Co z tego, że sprawa jest nieco zbieżna z treścią napisanej przeze mnie książki? Podobną zbieżność gotów jestem wykazać przy wielu przestępstwach, opisywanych przez autorów sensacyjnych powieści wydawanych zarówno w kraju, jak za granicą. Autor piszący książkę w jakiś sposób transponuje pewne dawne wydarzenia, które rzeczywiście zdarzyły się.
– A jednak to podobieństwo jest uderzające.

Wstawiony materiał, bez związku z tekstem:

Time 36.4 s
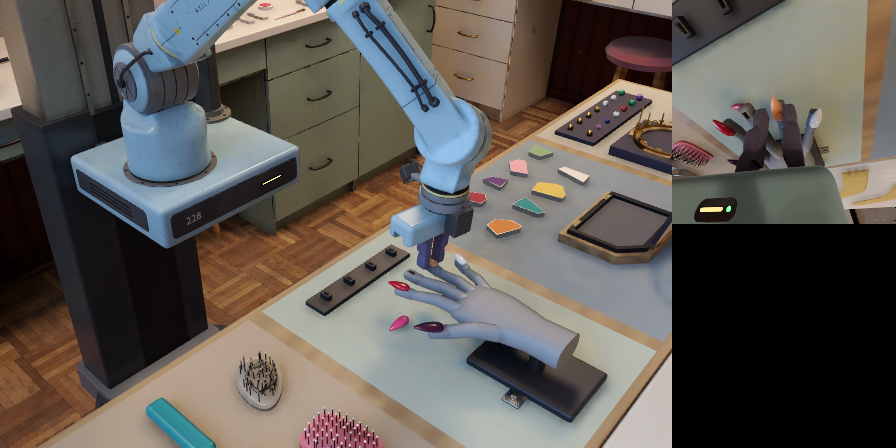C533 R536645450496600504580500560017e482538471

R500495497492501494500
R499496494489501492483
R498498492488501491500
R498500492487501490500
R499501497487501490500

– Nie. Jest pewien istotny szczegół, który różni obydwie sprawy. Zobowiązuję się przyznać nawet do zbrodni, jeżeli pan zdoła mi udowodnić, że to ja przystawiłem drabinę do balkonu. W pańskim rozumowaniu wszystko gra. Rzeczywiście, miałem okazję wejść niepostrzeżenie do pokoju jubilera. Przyniesienie z dołu młotka nie przedstawiało trudności. Stłuczona szyba i wyrzucona na trawnik kasetka, to stworzenie pozornego tropu dla wprowadzenia milicji w błąd. Ale skąd drabina? Po „Carltonie” mogłem się poruszać bez zwrócenia czyjejkolwiek uwagi. Ale gdybym wychodził na dwór choć na chwilę, musiałby to ktoś zauważyć, choćby portier lub pokojówka. Kochana drabinka – dodał dziennikarz – ratuje moją głowę. Poza tym jeszcze kwestia biżuterii. Poruszałem się na trasie mój pokój – salon. Przypuszczam, że cała ta droga została dokładnie zrewidowana. W różnych zakamarkach „Carltonu” można wprawdzie znacznie większą rzecz niż kilka świecidełek tak schować, że nikt ich nie znajdzie, ale na to trzeba mieć trochę czasu. Jeżeli założymy teoretycznie, że to ja popełniłem zbrodnię, to w ciągu tych kilku minut, jakimi dysponowałem, nie mógłbym poruszać się tak swobodnie, bo pensjonariusze zaczynali zbierać się w salonie na „Kobrę” i nie zdążyłbym zająć się ani drabiną, ani biżuterią.